Stale NFSv3 locks
If an Oracle database server crashes, it might have problems with stale NFS locks upon restart. This problem is avoidable by paying careful attention to the configuration of name resolution on the server.
This problem arises because creating a lock and clearing a lock use two slightly different methods of name resolution. Two processes are involved, the Network Lock Manager (NLM) and the NFS client. The NLM uses uname n
to determine the host name, while the rpc.statd
process uses gethostbyname()
. These host names must match for the OS to properly clear stale locks. For example, the host might be looking for locks owned by dbserver5
, but the locks were registered by the host as dbserver5.mydomain.org
. If gethostbyname()
does not return the same value as uname –a
, then the lock release process did not succeed.

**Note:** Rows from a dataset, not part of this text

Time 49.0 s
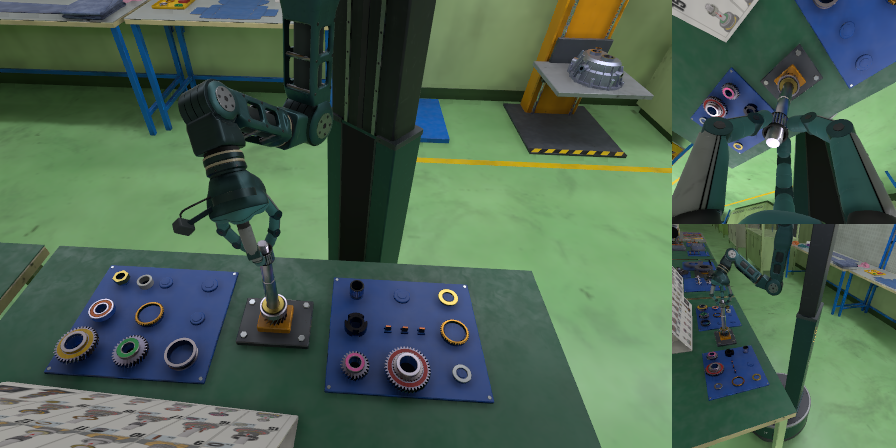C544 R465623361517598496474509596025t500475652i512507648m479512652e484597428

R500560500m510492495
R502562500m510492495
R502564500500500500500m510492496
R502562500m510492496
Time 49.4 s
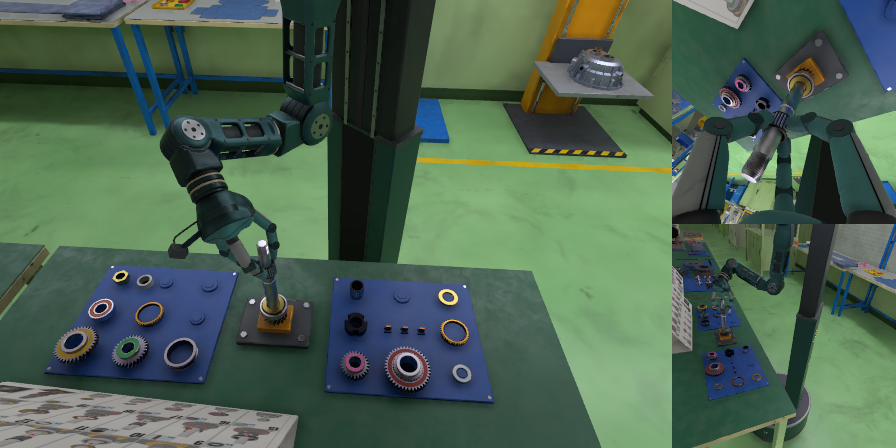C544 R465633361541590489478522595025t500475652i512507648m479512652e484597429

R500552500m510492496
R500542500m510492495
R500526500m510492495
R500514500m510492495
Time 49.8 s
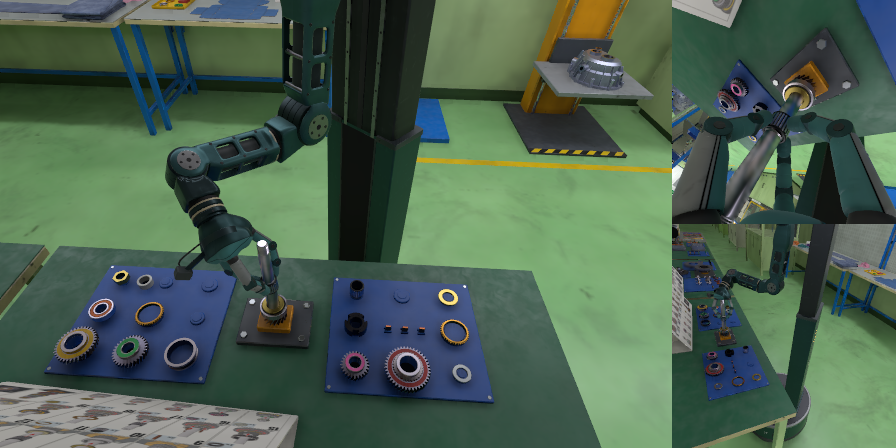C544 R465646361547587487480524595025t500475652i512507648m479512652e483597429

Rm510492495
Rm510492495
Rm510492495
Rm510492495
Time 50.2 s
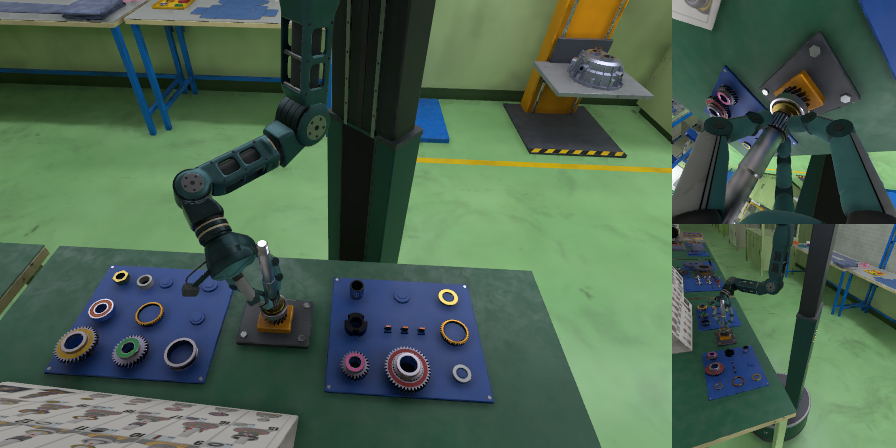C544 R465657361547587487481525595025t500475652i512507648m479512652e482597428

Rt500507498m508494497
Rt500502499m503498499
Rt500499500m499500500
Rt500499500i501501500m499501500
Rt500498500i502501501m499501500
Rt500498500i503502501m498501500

The following sample script verifies whether name resolution is fully consistent:
#! /usr/bin/perl $uname=`uname -n`; chomp($uname); ($name, $aliases, $addrtype, $length, @addrs) = gethostbyname $uname; print "uname -n yields: $uname\n"; print "gethostbyname yields: $name\n";
If gethostbyname
does not match uname
, stale locks are likely. For example, this result reveals a potential problem:
uname -n yields: dbserver5 gethostbyname yields: dbserver5.mydomain.org
The solution is usually found by changing the order in which hosts appear in /etc/hosts
. For example, assume that the hosts file includes this entry:
10.156.110.201 dbserver5.mydomain.org dbserver5 loghost
To resolve this issue, change the order in which the fully qualified domain name and the short host name appear:
10.156.110.201 dbserver5 dbserver5.mydomain.org loghost
gethostbyname()
now returns the short dbserver5
host name, which matches the output of uname
. Locks are thus cleared automatically after a server crash.